The Constitution’s high regard for religious liberty also means that governments regularly make voluntary accommodations for religious believers. Charitable contributions to churches and other faith-based institutions may count as tax deductions, and state laws routinely exempt religious institutions from measures that prohibit discrimination on the basis of religion. Others take active measures to ensure that religious institutions are included as equal players with regard to funding for social welfare programs, educational programs, or other aid initiatives. School voucher programs, for example, regularly allow parents or students to use taxpayer funds to cover tuition costs at private, sectarian schools. In addition, federally funded Pell Grants, the GI Bill®, and other college tuition programs permit students to use their government grants at the accredited university of their choice. In many ways, these protections have helped to keep churches and faith-based institutions strong, even in an era of increasing government regulation. But that should not be too surprising, since religious communities have long been viewed as purveyors of social good.

However, that positive view of religion may be changing. Acts of terrorism by a few religious extremists, such as what we witnessed this past year in San Bernardino and Orlando, have caused some to advocate the revocation of civil rights for all Muslims. This would not only violate their constitutional rights, but also reverse our long-held tradition of promoting religious tolerance for all. Others have openly questioned the character of Christians who disagree with majority opinion on significant social issues, such as mandatory vaccination laws, right-to-die laws, and the Supreme Court’s ruling last year on same-sex marriage.

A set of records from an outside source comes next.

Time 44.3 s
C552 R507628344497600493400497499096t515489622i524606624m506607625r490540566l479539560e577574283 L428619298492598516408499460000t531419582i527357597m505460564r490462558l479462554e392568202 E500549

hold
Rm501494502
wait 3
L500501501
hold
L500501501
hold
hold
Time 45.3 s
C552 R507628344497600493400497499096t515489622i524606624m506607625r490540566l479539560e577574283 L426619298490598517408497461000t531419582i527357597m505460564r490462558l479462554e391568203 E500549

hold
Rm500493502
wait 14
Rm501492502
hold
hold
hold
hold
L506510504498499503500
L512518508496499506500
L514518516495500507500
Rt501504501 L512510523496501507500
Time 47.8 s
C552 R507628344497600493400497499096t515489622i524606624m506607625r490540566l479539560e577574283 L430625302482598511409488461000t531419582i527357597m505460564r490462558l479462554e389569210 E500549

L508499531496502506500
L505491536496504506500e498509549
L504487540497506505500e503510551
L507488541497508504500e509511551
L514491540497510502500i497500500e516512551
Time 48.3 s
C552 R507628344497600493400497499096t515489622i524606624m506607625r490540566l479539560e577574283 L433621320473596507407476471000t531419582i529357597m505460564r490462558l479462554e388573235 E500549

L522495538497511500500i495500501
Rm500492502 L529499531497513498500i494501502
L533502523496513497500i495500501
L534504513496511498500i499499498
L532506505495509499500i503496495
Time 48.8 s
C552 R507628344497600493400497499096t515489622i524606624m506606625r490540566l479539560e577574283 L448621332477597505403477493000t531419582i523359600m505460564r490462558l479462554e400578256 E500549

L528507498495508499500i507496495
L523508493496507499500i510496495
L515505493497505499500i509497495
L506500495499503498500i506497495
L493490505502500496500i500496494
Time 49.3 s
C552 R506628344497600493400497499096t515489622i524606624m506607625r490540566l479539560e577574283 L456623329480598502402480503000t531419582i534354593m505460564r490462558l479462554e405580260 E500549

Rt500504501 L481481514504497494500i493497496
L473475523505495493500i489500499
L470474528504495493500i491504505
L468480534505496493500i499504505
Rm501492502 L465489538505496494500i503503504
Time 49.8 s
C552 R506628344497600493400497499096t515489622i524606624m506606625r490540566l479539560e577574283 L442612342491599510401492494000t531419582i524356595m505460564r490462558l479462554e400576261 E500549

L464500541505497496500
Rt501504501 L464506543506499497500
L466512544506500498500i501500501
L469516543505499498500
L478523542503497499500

Although these threats to religious freedom are significant, the greatest existential threat to religious liberty may still be yet to come. Surveys from the last two decades reveal that regular church attendance is declining and, as a result, nearly 25 percent of those adults claim no religious affiliation. Even more troubling, more than one-third of millennials categorized themselves as religious “nones.” If this trajectory remains unchanged, we will soon be looking at a society where religious believers of all types will be in the minority. That will likely lead to a slow erosion of religious liberty. Governments will be less likely to consider the impact on religious communities when they adopt policy, and they will be less predisposed to make accommodations for religious believers negatively impacted by public policy. Perhaps most significantly, future judges, who are drawn from the community at large, may be less willing to defend religious liberty when future constitutional challenges arise.

Despite these challenges, the good news is that we can act today to preserve religious liberty for tomorrow. First, we can model reverence for religious freedom by extending tolerance to others. Our commitment to religious liberty cannot extend solely to our own faith community, but must be widely championed for all. Christians should be the first to defend the constitutional rights of Muslims and those who belong to minority faiths. Second, we can practice good citizenship by obeying the law, even when we disagree with it (Romans 13); helping all our neighbors, not just those within the community of faith (Luke 10:25-37); and treating all people— including political leaders with whom we profoundly disagree—with love and respect (John 13:35). Finally, we can prioritize evangelism and discipleship in order to fulfill the Great Commission (Matthew 28:16-20) and reverse the rise of the “nones.”

John Adams once remarked, “Our Constitution was made only for a moral and religious people. It is wholly inadequate to the government of any other.” If we are able to live out the commands of Scripture by sharing our faith, demonstrating tolerance toward others, and loving our neighbors as ourselves, then we will do more than just safeguard our religious liberty. We might just preserve the nation itself.